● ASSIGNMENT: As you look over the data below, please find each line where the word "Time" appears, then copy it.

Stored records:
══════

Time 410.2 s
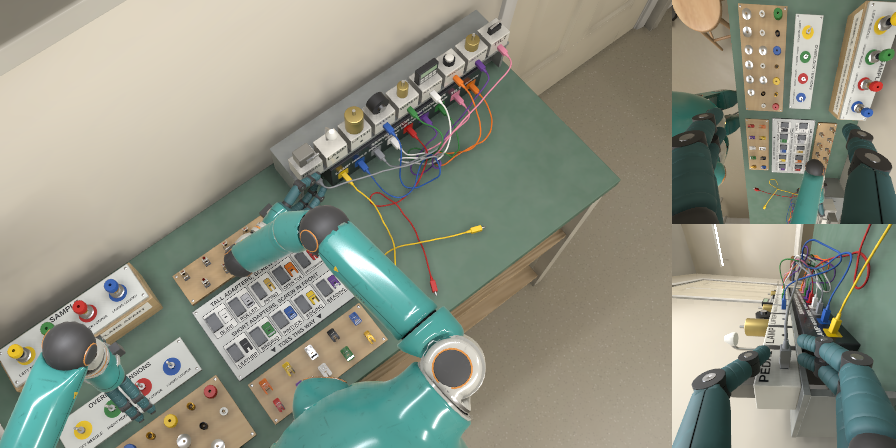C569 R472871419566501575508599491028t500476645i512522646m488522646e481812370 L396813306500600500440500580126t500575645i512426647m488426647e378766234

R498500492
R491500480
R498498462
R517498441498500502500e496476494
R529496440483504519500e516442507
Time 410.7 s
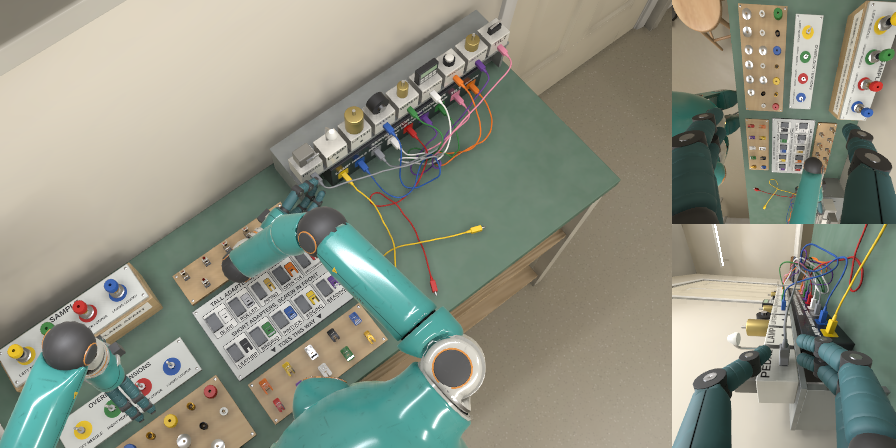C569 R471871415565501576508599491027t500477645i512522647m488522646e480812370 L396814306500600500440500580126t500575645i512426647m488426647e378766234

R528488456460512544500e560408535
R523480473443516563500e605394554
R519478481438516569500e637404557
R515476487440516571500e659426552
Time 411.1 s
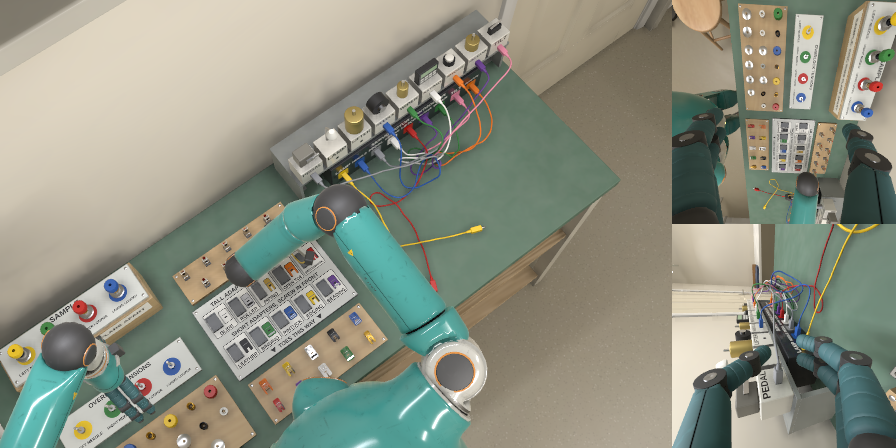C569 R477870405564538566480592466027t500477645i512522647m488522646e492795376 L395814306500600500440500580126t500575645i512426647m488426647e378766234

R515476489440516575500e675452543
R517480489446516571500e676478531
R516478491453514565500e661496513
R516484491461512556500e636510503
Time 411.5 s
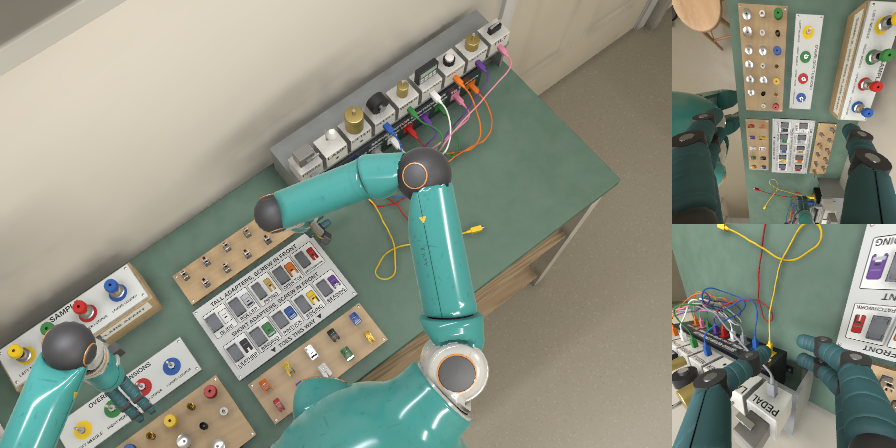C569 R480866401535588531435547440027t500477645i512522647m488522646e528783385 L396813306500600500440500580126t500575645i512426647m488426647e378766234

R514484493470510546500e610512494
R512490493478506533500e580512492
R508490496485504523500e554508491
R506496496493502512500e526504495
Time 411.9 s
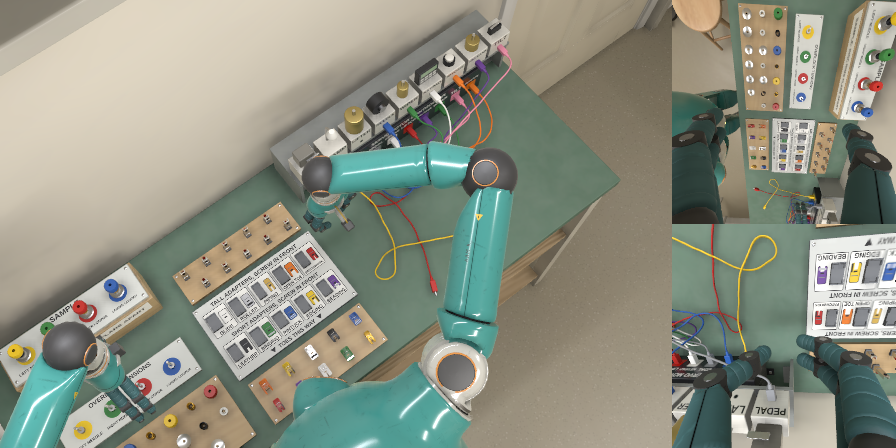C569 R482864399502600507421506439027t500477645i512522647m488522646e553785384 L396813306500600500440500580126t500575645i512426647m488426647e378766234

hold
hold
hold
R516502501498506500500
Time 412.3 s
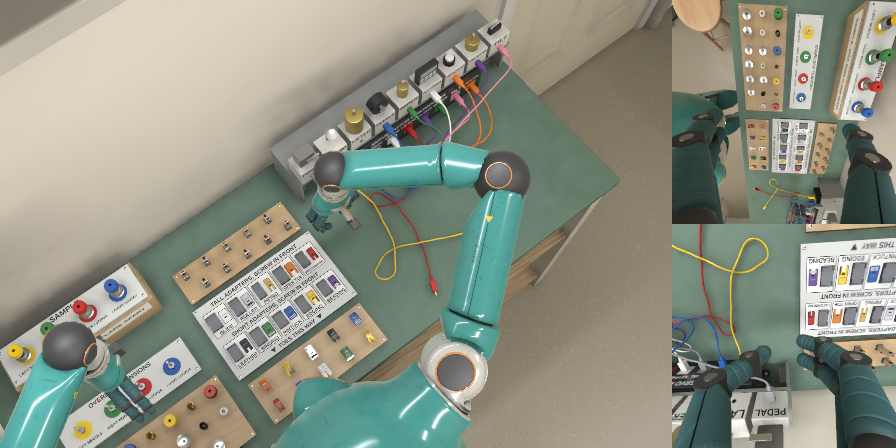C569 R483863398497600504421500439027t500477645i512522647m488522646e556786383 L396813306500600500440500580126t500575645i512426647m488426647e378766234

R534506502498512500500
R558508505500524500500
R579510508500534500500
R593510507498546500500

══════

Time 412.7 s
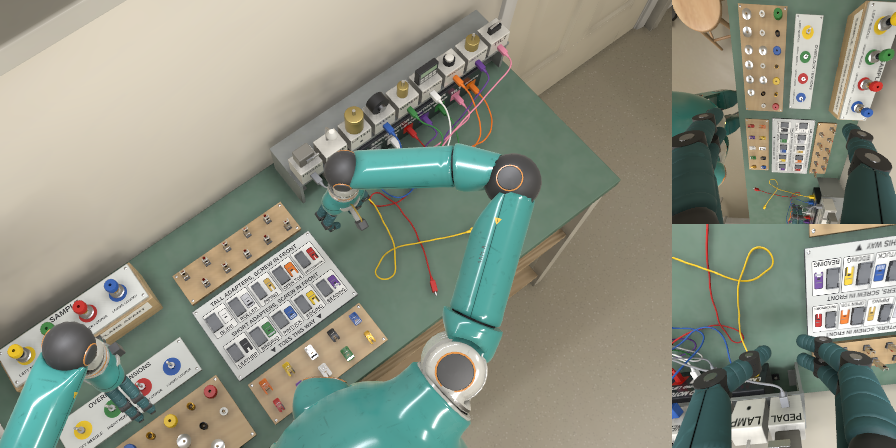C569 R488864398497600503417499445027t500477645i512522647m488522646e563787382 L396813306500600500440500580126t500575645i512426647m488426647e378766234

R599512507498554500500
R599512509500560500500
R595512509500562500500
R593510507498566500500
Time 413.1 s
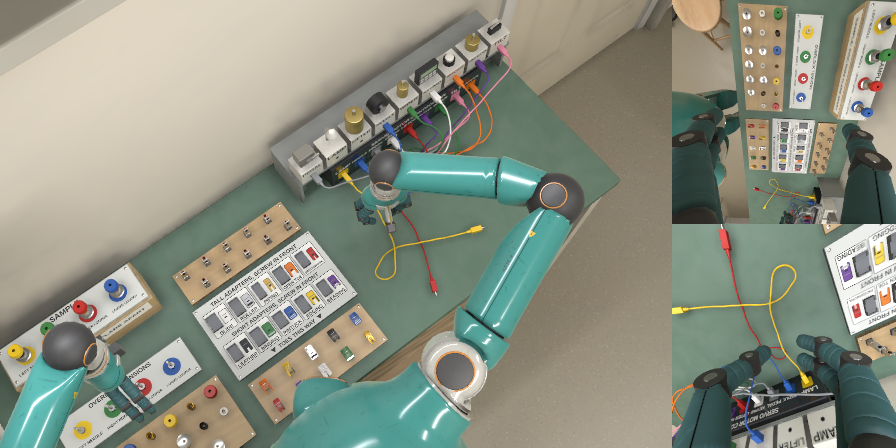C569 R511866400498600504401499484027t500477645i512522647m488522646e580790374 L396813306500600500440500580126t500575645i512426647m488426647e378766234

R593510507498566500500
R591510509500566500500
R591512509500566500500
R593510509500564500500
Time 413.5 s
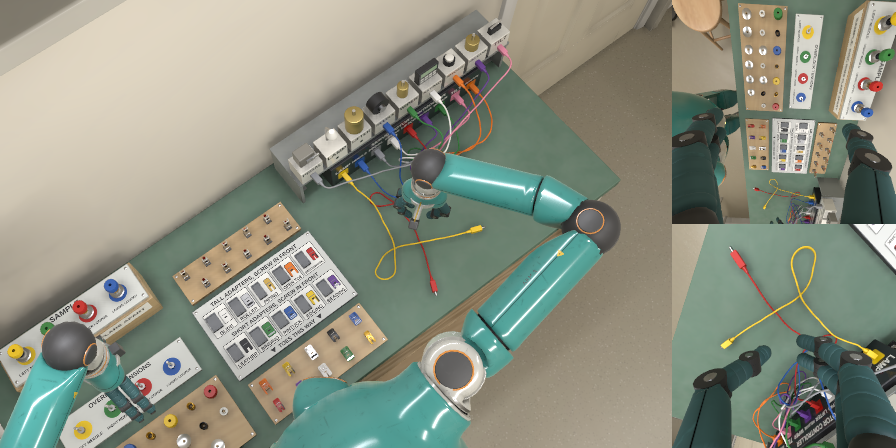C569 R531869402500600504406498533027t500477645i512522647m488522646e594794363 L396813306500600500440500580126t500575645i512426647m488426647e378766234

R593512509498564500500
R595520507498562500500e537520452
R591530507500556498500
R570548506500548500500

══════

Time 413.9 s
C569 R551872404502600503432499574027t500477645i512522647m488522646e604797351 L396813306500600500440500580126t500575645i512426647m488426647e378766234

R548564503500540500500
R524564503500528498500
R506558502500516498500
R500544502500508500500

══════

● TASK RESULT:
Time 410.2 s
Time 410.7 s
Time 411.1 s
Time 411.5 s
Time 411.9 s
Time 412.3 s
Time 412.7 s
Time 413.1 s
Time 413.5 s
Time 413.9 s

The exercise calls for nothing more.